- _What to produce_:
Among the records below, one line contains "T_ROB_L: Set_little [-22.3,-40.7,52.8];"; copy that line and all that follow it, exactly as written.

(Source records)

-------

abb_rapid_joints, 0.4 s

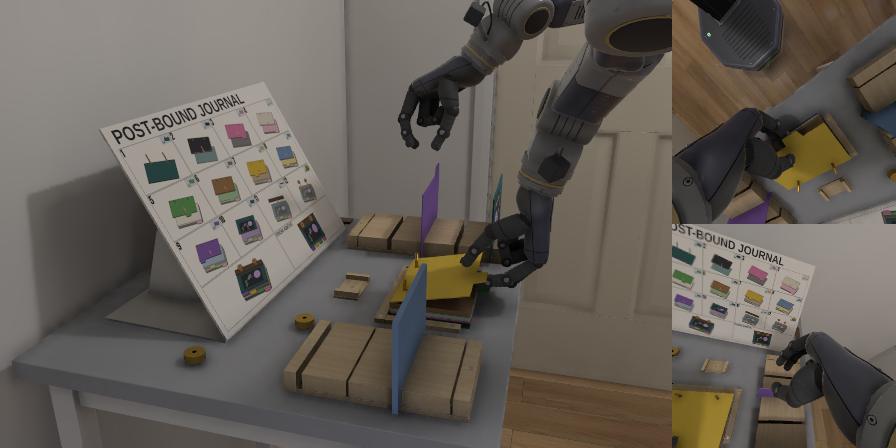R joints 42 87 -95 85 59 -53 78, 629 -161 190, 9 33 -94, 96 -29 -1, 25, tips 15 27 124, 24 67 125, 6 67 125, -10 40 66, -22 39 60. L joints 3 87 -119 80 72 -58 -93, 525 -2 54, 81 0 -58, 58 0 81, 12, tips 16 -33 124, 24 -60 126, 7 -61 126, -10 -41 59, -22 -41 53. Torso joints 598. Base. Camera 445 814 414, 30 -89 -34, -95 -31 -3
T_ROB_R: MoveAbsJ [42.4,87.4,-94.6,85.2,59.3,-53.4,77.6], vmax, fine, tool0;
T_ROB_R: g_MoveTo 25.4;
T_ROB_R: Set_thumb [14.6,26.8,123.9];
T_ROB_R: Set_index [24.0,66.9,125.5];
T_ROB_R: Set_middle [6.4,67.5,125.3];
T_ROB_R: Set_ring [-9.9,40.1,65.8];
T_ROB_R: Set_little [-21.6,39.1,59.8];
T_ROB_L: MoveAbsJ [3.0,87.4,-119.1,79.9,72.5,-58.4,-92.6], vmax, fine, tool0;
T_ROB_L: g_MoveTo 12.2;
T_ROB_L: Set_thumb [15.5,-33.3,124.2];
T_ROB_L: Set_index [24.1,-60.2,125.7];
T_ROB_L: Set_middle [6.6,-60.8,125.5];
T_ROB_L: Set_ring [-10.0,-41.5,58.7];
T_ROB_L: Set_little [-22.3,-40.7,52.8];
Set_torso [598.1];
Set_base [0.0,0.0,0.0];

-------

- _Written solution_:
T_ROB_L: Set_little [-22.3,-40.7,52.8];
Set_torso [598.1];
Set_base [0.0,0.0,0.0];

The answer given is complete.